Pongamos por caso
Imaginemos por un momento -da pavor- que, por cuestiones hereditarias esenciales a la monarquía, en lugar de jurar la Constitución el martes pasado Leonor lo hubiera hecho Froilán. No se rían, que Marichalar ocupa el cuarto lugar en la línea sucesoria al trono de España (y podría ocupar el primero si la Constitución no diera prevalencia al hombre sobre la mujer). Pongamos por caso que, como decía, en lugar de aspirar a ser reina una chica aparentemente sensata e inteligente, cuyos referentes son, según se cuenta, su madre y su abuela materna, liberales, feministas y más cercanas a los ideales republicanos que a los monárquicos, lo fuera su primo, un chaval, digamos, algo inmaduro y fanfarrón. ¿De qué estaríamos hablando ahora mismo?
Desde 2015 no hay encuestas oficiales sobre la corona. Se cortaron de raíz después de que se conocieran los desmanes y corruptelas del rey emérito, y no eran entonces muy halagüeñas. Es posible que hayan mejorado desde entonces. En cualquier caso, parece que el entusiasmo monárquico va por barrios. Y que entre los jóvenes no es desbordante. “Confíen en mí”, pidió Leonor. Damos gracias de que no nos lo pidiera Froilán.
Última llamada
Es justo que el aeropuerto de Alicante lleve el nombre de Miguel Hernández. Una denominación que honra al poeta y su legado, y proyecta internacionalmente, si cabe más, su figura. Me pregunto, sin embargo, mientras espero la salida de un vuelo, y contemplo su rostro que me interpela desde un mural, cómo se hubiera tomado él este agasajo. Cómo se sentiría en medio de esta confusión, de esta “Babel de las babeles”, entre estos “difíciles barrancos de escaleras”, y “calladas cataratas de ascensores”; él que era alto de mirar las palmeras y rudo de convivir con las montañas, y se vio bajo y blando en las aceras de la capital. Coincide este rencuentro con el poeta oriolano, con la aparición de las que probablemente sean las únicas imágenes en movimiento que vayamos a tener de él. Están rodadas en 1937, en Valencia, en el ‘II Congreso de Escritores Antifascistas en Defensa de la Cultura’. Miguel tiene 26 años, está sentado en las escaleras de un abarrotado hemiciclo, la mano apoyada en la barbilla, escuchando atentamente.
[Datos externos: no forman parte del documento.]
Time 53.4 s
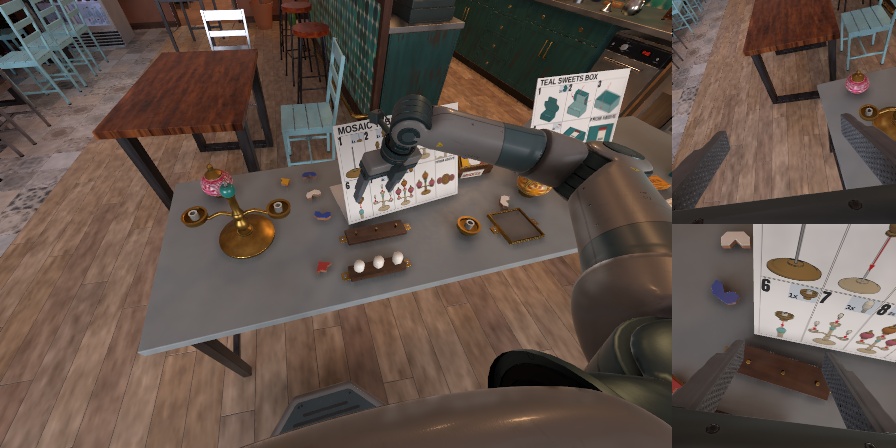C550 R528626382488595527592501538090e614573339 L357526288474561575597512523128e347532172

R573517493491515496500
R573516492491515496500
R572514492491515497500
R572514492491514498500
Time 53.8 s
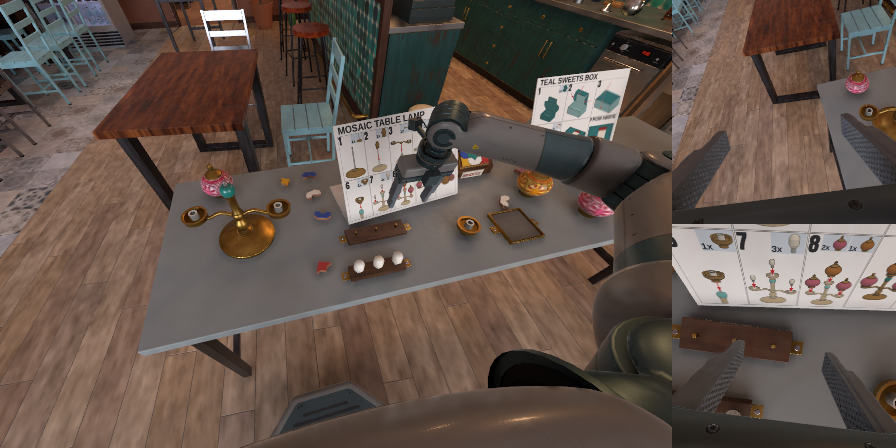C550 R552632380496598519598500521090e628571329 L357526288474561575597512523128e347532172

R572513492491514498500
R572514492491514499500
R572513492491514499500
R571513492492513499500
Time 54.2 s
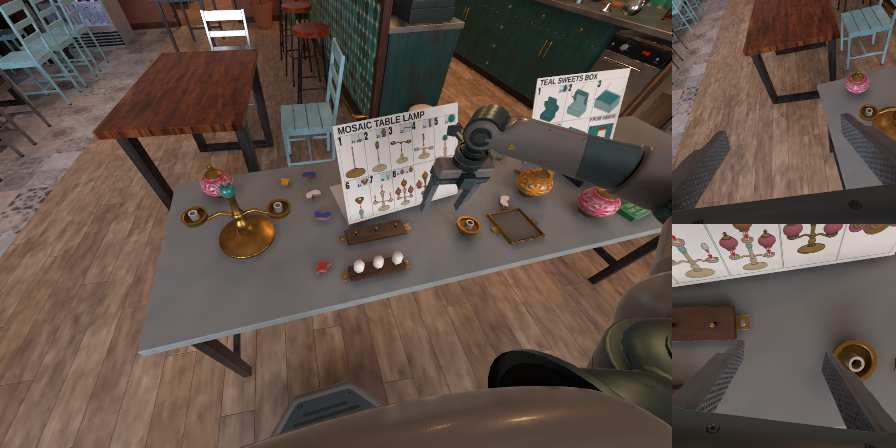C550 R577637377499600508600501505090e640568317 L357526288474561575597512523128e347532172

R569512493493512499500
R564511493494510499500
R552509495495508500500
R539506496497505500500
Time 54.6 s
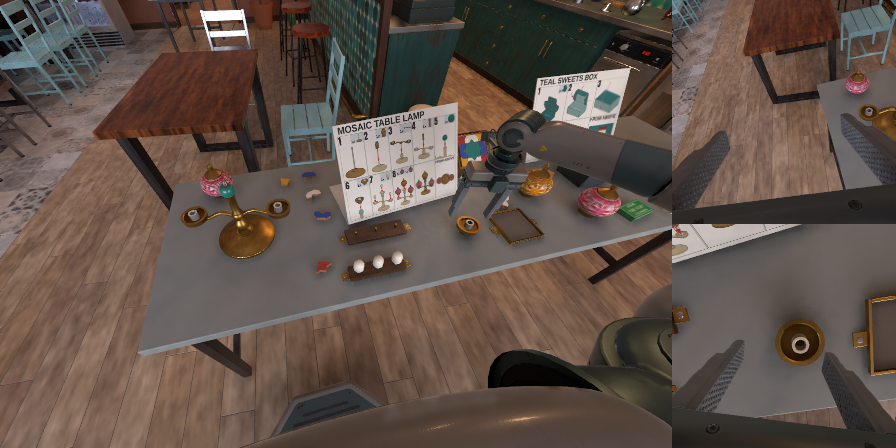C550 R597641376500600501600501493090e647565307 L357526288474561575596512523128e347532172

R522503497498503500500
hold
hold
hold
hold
Suena en los altavoces de la terminal una última llamada para un lugar lejano. Llamo desesperadamente a Miguel para decirle que se suba a ese avión. Que lo va a salvar de la barbarie. Pero en la distancia no me oye.
La utopía compartida
A Joaquín Sánchez y a Fernando Bermúdez, ambos sacerdotes, los conocemos por sus obras. Por sus buenas obras. Por su inquebrantable defensa de los más desfavorecidos. Cuando no en las prisiones, en los desahucios; cuando no en los campos de refugiados, en las tierras más empobrecidas de América Latina. También sabemos de ellos por lo que escriben. De hecho, Joaquín y yo somos vecinos de página en el diario La Opinión de Murcia. Ambos acaban de publicar un libro, La utopía compartida, en forma de intercambio epistolar, para seguir, como aquel que dice, removiendo conciencias. El pasado miércoles lo presentaron en Cieza, en el Club Atalaya-Ateneo de la Villa, y tuve el honor de acompañarlos. Bajo este hermoso título, Joaquín y Fernando nos hablan de utopías, de las buenas. En sus cartas se interpelan, nos interpelan con preguntas existenciales, económicas, políticas, sociales, porque a pesar de creer en el Reino de los Cielos -o precisamente por ello, en su caso-, nada de lo humano les es ajeno. De ahí que clamen con profunda convicción por “la justicia, la paz, la libertad, la fraternidad, la sororidad, el perdón o la reconciliación”, que son posibles, nos dicen, en “esta humanidad sepultada por las guerras, la injusticia, la desigualdad, el racismo y la avaricia.
¿Un libro de reflexión, de pensamiento? Sin duda. Pero no un tratado de especulación metafísica. Ambos son sacerdotes, sí, pero más de calle y de gente que sufre que de púlpito. Utopía compartida, pues.